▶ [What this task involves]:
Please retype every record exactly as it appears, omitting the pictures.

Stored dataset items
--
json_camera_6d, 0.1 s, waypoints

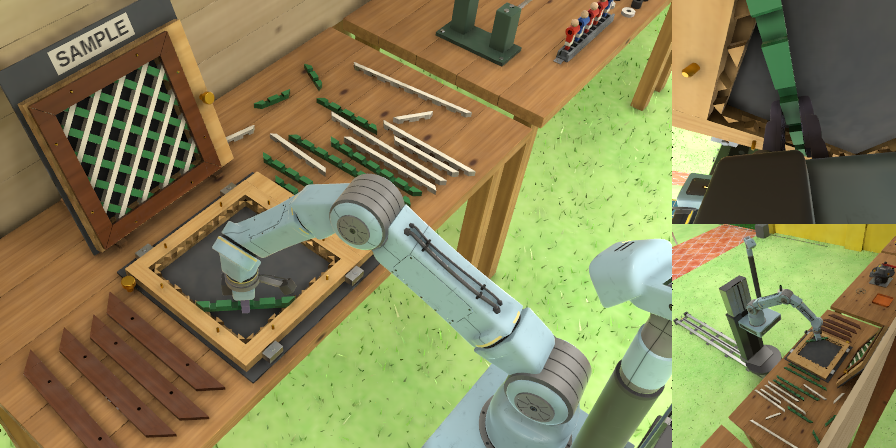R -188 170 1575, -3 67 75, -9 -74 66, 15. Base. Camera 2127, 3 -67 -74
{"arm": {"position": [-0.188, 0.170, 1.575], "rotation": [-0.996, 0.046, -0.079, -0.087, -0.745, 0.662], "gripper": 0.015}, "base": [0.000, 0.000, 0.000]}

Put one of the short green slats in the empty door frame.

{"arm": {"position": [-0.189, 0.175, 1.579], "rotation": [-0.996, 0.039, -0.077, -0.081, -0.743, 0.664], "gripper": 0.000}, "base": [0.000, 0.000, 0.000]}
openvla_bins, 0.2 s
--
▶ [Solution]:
json_camera_6d, 0.1 s, waypoints

R -188 170 1575, -3 67 75, -9 -74 66, 15. Base. Camera 2127, 3 -67 -74
{"arm": {"position": [-0.188, 0.170, 1.575], "rotation": [-0.996, 0.046, -0.079, -0.087, -0.745, 0.662], "gripper": 0.015}, "base": [0.000, 0.000, 0.000]}

Put one of the short green slats in the empty door frame.

{"arm": {"position": [-0.189, 0.175, 1.579], "rotation": [-0.996, 0.039, -0.077, -0.081, -0.743, 0.664], "gripper": 0.000}, "base": [0.000, 0.000, 0.000]}
openvla_bins, 0.2 s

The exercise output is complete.